The spectacle of mass street demonstrations against authoritarian regimes by college students, activists, workers, and middle-class citizens in Korea during the late 1980s evoked dramatic images of democracy in its making. Indeed, one of the keywords in the new lexicon of civilian regimes since the inauguration of Kim Young Sam's government in 1993 has been "democratization" (minjuhwa). 1 Yet, to what extent has democratization in contemporary Korea really empowered women who have been marginalized as a social group by the structure of gender? This is an important question to consider since, despite the alluring appeal of democracy as a normative ideal for the body politic, the actual process of democratization in Korea has taken place in a specific sociopolitical context where multiple layers of inequalities have long existed. This article examines this question by focusing on women's participation in civil society and their representation in institutionalized politics in Korea since the late 1980s. It raises two central points concerning the complex relationship between women and democratization. First, democratization in Korea has been largely conservative in that it has maintained the masculinist nature of institutionalized politics. Second, although women are participating in the development of civil society, as is reflected in the revival of autonomous women's movements and associations, and this has generated some positive change in masculinist politics, the change is very unstable. The sociopolitical context continues to be characterized by its hybrid nature with elements of both Confucian governance and liberal institutions at play.
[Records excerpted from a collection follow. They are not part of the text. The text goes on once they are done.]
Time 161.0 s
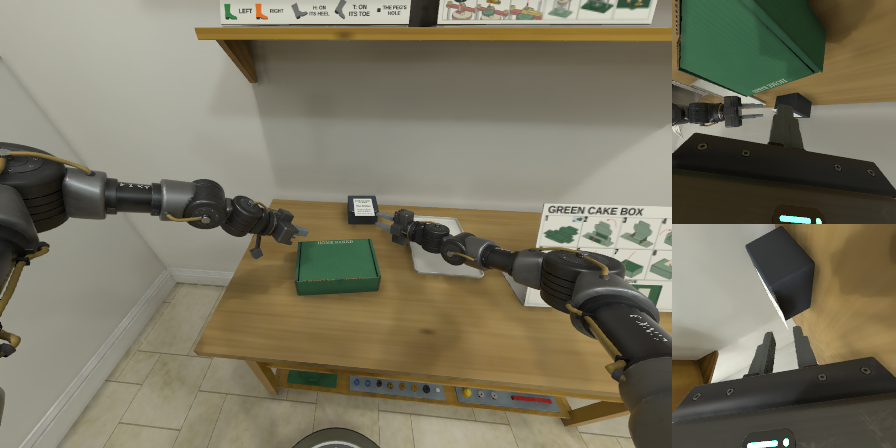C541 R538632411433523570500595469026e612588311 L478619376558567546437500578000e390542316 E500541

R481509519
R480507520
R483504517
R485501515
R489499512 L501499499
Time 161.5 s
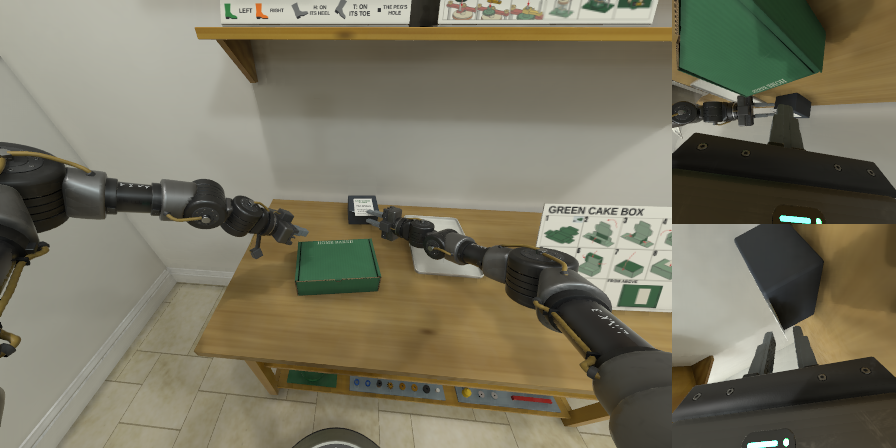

These findings suggest that formal democratization is a necessary but not sufficient condition for the empowerment of women (and by implication other feminized social groups).

Democratization and Women's Participation in Civil Society

Ever since De Tocqueville's classic work, Democracy in America (1848), highlighted the centrality of participation in voluntary associations to the development and maintenance of democracy, 2 students of democracy have viewed the proliferation of grassroots organizations as a significant indicator of substantive democratization. Accordingly, democratization can be characterized by the growing representation and participation of formerly marginalized social groups in all aspects of public and private life and the improvement of the overall qualities of their lives. Indeed, the process of formal democratization in Korea, beginning with the political transition from authoritarian rule to electoral democracy, has been accompanied by the development of numerous autonomous women's associations. The Christian Academy, established in 1973, trained the first generation of contemporary Korean feminists through study group activities. 3 These women became founding members of autonomous women's associations. In February 1987, twenty-one of these voluntary associations formed the Korean Women's Associations United (yôsôngdanch'eyônhap). While the number of the KWAU's member organizations has fluctuated somewhat over time, it had a total of 28 member organizations in 2000. 4 Several of the member organizations continue as gatherings of Christian women. 5

The KWAU differed from other preexisting or emerging women's organizations in its initially oppositional stance toward the repressive state and its feminist orientation. It has played a central role in articulating the common goal of gender equality and the specific needs and interests of such diverse groups of women as factory workers, clerical workers, urban housewives, farmers, and the urban poor. 6 Other women's organizations can be categorized as Administered Mass Organizations (AMOs), created by the authoritarian state as its instrument, or as quasi-voluntary associations that were willing to collaborate with the repressive state. 7 The AMOs served as a tool for implementing state policies of population control and economic development and for propagating state ideologies of national security, anticommunism, and nationalism. The quasi-voluntary associations can be situated between the oppositional KWAU and the women's AMOs. A majority of these middle organizations were occupational or religious associations. 8

In the process of democratization, the differences between the KWAU and other less autonomous women's organizations were significantly reduced. The antagonism that existed previously between the KWAU and the state has...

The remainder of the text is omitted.